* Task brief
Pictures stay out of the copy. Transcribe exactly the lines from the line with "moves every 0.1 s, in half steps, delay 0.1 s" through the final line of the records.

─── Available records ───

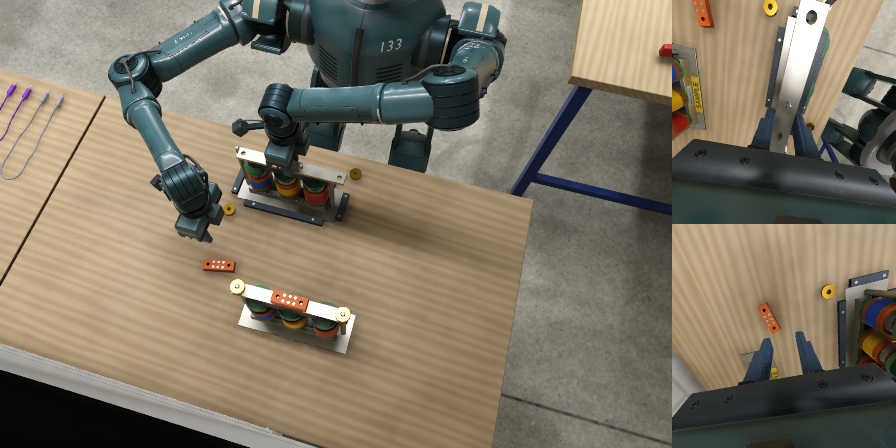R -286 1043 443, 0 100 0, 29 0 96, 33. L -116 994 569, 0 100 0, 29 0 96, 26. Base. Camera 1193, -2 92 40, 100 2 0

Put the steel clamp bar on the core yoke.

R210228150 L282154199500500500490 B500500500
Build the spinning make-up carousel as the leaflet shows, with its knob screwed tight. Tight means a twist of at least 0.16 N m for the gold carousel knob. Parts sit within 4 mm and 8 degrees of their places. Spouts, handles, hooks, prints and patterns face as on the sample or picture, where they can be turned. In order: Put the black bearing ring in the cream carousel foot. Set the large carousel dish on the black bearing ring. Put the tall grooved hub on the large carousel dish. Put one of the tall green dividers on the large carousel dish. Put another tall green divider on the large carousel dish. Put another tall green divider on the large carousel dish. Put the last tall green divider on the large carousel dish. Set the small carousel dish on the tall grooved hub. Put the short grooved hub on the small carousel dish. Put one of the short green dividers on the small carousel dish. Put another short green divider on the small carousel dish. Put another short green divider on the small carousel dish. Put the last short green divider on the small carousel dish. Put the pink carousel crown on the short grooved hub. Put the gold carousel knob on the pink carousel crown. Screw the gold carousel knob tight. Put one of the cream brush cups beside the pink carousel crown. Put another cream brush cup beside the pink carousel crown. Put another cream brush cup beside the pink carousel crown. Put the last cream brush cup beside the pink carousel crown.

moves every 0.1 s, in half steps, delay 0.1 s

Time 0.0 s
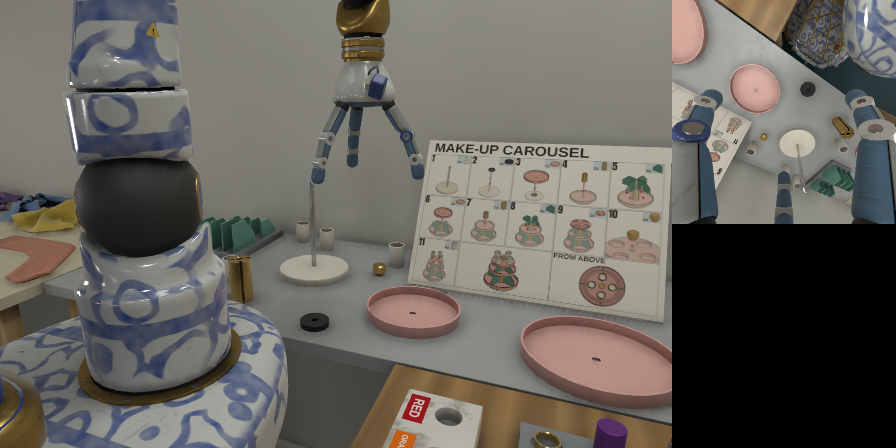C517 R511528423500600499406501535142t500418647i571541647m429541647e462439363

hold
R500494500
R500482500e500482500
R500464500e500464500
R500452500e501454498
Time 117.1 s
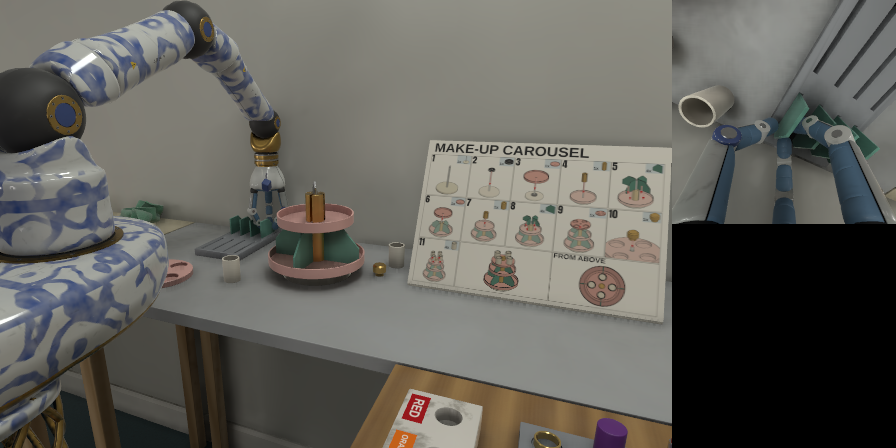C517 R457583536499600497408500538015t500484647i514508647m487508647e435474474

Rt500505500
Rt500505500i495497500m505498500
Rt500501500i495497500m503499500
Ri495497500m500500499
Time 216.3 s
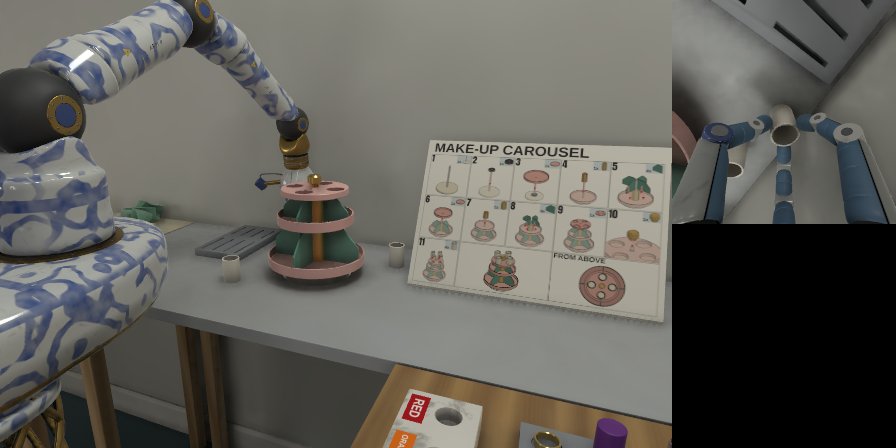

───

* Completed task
moves every 0.1 s, in half steps, delay 0.1 s

Time 0.0 s
C517 R511528423500600499406501535142t500418647i571541647m429541647e462439363

hold
R500494500
R500482500e500482500
R500464500e500464500
R500452500e501454498
Time 117.1 s
C517 R457583536499600497408500538015t500484647i514508647m487508647e435474474

Rt500505500
Rt500505500i495497500m505498500
Rt500501500i495497500m503499500
Ri495497500m500500499
Time 216.3 s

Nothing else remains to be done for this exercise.